🌈 Optics · Atmospheric Physics
📅 Березень 2026⏱ ≈ 10 хв читання🟢 Beginner-friendly

Rainbow Physics — Dispersion, Internal Reflection and Supernumerary Arcs

A rainbow is not an object with a fixed location — it is an optical phenomenon that depends on the angle between the Sun, a raindrop, and your eye. Understanding why it is round, why red is always on the outside, and what causes the faint supernumerary arcs beneath it requires Snell's law, calculus, and wave optics.

1. Geometry of a Rainbow

You always see a rainbow as a coloured arc centred on the antisolar point — the point exactly opposite the Sun from your eye. For the primary rainbow this arc is at ~42° from the antisolar point; the secondary at ~51°.

A rainbow is a cone of light: all the raindrops at 42° from your antisolar point simultaneously send red light to your eye. The arc shape is the intersection of this cone with the hemisphere of sky in front of you. From an aeroplane you can see the full circle.

2. Descartes' Ray Theory

René Descartes (1637) computed the path of a ray through a spherical raindrop:

  1. Refraction at entry (air → water): Snell's law, n·sin(r) = sin(i)
  2. One internal reflection
  3. Refraction at exit (water → air)

The total deviation angle D(i) of the outgoing ray depends on the angle of incidence i:

Deviation angle for primary rainbow D(i) = π + 2i − 4·arcsin(sin(i)/n)

n = refractive index of water (~1.333 for yellow light)
i = angle of incidence at droplet surface

Minimum deviation (Descartes' ray) at dD/di = 0:
i_min = arccos( √((n²−1)/3) ) ≈ 59.5°
D_min ≈ 137.5° → rainbow angle = 180° − 137.5° = 42.5°

At the minimum deviation angle, many rays pile up — that's why the rainbow is bright at one specific angle. Rays at other angles are more spread out and dimmer.

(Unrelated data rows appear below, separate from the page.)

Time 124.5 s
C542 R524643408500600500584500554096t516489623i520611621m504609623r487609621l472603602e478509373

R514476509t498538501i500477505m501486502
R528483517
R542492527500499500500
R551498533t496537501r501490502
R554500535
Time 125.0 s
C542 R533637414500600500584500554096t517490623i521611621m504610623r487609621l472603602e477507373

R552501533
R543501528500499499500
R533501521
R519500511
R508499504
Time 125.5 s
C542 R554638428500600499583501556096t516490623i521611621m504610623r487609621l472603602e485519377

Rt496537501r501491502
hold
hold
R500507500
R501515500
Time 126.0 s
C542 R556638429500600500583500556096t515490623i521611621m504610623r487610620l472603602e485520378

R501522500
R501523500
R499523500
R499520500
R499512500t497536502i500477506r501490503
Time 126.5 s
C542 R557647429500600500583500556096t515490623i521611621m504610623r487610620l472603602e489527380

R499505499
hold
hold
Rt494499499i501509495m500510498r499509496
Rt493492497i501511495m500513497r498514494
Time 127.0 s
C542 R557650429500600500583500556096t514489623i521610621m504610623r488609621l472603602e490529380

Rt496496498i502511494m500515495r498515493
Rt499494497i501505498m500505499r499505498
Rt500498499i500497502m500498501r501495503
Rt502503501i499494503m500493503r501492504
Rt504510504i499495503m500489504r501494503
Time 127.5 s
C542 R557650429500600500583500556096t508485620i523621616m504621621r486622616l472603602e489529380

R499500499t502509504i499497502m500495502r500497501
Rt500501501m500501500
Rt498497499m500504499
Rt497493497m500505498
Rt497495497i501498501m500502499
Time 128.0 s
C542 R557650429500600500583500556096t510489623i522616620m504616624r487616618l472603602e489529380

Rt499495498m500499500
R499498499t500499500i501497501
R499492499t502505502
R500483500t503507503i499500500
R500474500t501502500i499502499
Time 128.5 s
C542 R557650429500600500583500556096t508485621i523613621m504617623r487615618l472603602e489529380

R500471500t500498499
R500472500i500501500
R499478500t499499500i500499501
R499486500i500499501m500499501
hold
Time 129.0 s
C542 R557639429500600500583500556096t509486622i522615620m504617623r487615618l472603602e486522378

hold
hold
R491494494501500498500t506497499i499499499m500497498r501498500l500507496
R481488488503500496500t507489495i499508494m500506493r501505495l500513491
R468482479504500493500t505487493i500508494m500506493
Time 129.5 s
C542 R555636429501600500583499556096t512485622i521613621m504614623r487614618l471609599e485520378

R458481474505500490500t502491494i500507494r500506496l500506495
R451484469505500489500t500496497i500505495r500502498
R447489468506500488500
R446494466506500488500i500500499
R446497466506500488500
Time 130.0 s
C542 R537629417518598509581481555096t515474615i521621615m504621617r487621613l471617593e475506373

3. Dispersion and Colour Separation

Water is dispersive: its refractive index varies with wavelength. Violet light bends more than red:

Colour Wavelength (nm) n (water) Rainbow angle
Red 650 1.331 42.5°
Yellow 580 1.333 42.0°
Green 530 1.335 41.5°
Violet 400 1.342 40.5°

Red light exits at a larger angle from the antisolar point — so in the sky, red appears at the outer edge (top of the arc when the Sun is low) and violet at the inner edge. The total angular spread of colours is about 2°.

4. Secondary Rainbow

In some raindrops light undergoes two internal reflections before exiting. This forms the faint secondary rainbow at ~51°. Two reflections means:

5. Alexander's Dark Band

Between the primary (42°) and secondary (51°) rainbows is a noticeably darker region of sky — Alexander's dark band. This is not shadow; it is a consequence of the geometry. Between 42° and 51° from the antisolar point, no rainbow-deviated rays reach the eye: the primary sends light inside 42° and the secondary sends light outside 51°. The sky outside both bows and inside the primary receives reflected and scattered light; the band between receives neither, and appears darker by contrast.

6. Airy Wave Theory and Supernumerary Arcs

Descartes' ray theory predicts one sharp arc at the minimum deviation angle. In reality, just inside the primary bow you often see faint, closely spaced arcs — supernumerary arcs — alternating pink and green. These are a wave interference effect, not explainable by geometric optics.

George Airy (1838) computed that near the rainbow angle, two ray paths reach the same exit direction (one above and one below the minimum deviation ray). These two rays travel slightly different path lengths through the droplet and interfere constructively or destructively:

Airy function — intensity near rainbow angle I(θ) ∝ |Ai(x)|²

Ai = Airy function (solution to d²y/dz² = z·y)
x = k^(2/3) · (θ − θ_bow) / (some scaling)
k = 2π/λ (wavenumber)

Supernumerary spacing smaller for larger droplets (larger k)

Supernumerary arcs are most visible in rainbows from small, uniform droplets (fog, drizzle). Large, variable raindrops smear out the interference fringes.

7. Polarisation

Rainbow light is strongly linearly polarised — approximately 90° polarised, tangent to the arc. This is because internal reflection inside the droplet is near Brewster's angle for the refracted ray. If you rotate polarised sunglasses 90° while looking at a rainbow, the rainbow nearly disappears.

Practical use: Photographers use circular polarising filters to enhance rainbow contrast against a sky background. The sky itself is partially polarised (Rayleigh scattering), so the combination of two polarising effects can be tuned for dramatic effect.